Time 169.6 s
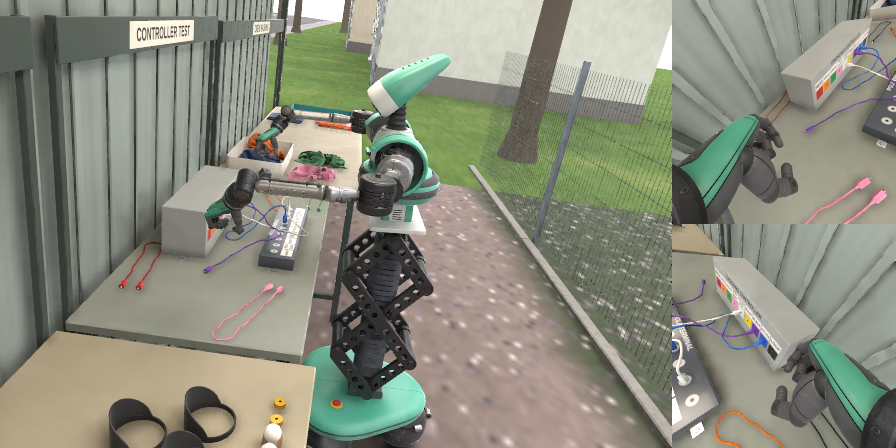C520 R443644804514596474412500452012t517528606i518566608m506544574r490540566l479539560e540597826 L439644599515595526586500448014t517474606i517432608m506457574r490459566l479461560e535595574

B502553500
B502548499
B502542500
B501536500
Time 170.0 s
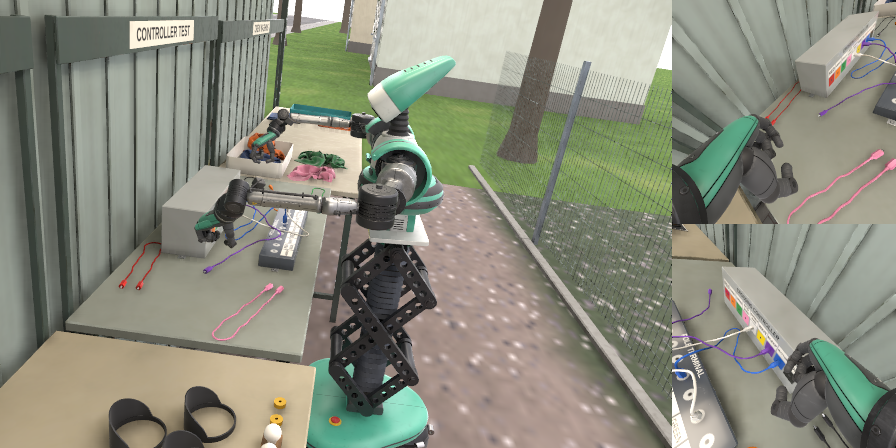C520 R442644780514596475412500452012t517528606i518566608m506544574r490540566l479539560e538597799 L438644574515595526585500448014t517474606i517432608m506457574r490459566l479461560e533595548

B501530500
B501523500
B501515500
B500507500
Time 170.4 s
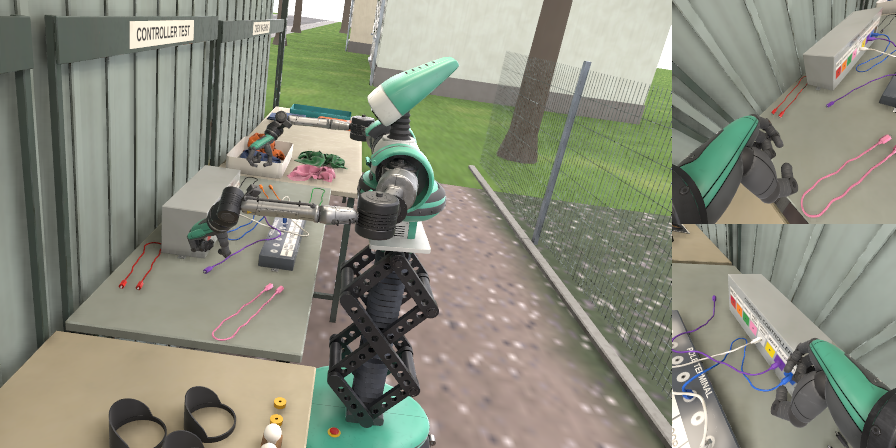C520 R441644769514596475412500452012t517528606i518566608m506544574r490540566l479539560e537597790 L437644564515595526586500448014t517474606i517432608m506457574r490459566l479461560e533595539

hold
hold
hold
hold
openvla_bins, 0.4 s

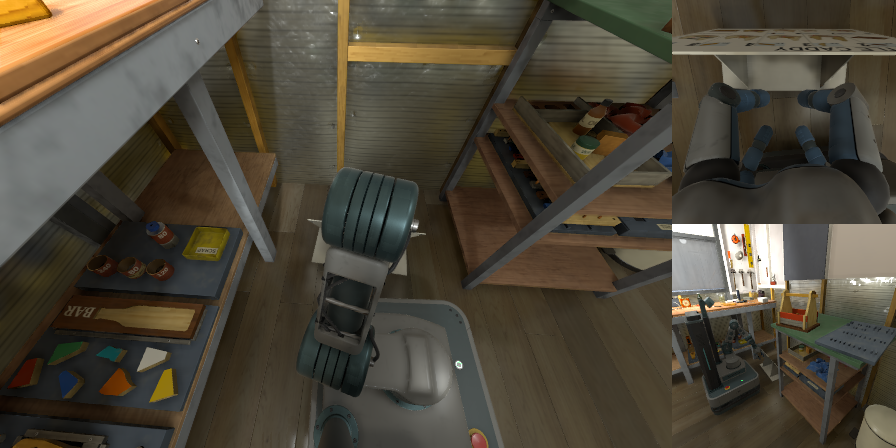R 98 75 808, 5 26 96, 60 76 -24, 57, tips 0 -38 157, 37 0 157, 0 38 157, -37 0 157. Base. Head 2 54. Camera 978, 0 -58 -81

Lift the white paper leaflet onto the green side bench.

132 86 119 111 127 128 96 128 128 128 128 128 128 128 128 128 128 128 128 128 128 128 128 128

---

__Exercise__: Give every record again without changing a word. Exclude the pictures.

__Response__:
Time 169.6 s
C520 R443644804514596474412500452012t517528606i518566608m506544574r490540566l479539560e540597826 L439644599515595526586500448014t517474606i517432608m506457574r490459566l479461560e535595574

B502553500
B502548499
B502542500
B501536500
Time 170.0 s
C520 R442644780514596475412500452012t517528606i518566608m506544574r490540566l479539560e538597799 L438644574515595526585500448014t517474606i517432608m506457574r490459566l479461560e533595548

B501530500
B501523500
B501515500
B500507500
Time 170.4 s
C520 R441644769514596475412500452012t517528606i518566608m506544574r490540566l479539560e537597790 L437644564515595526586500448014t517474606i517432608m506457574r490459566l479461560e533595539

hold
hold
hold
hold
openvla_bins, 0.4 s

R 98 75 808, 5 26 96, 60 76 -24, 57, tips 0 -38 157, 37 0 157, 0 38 157, -37 0 157. Base. Head 2 54. Camera 978, 0 -58 -81

Lift the white paper leaflet onto the green side bench.

132 86 119 111 127 128 96 128 128 128 128 128 128 128 128 128 128 128 128 128 128 128 128 128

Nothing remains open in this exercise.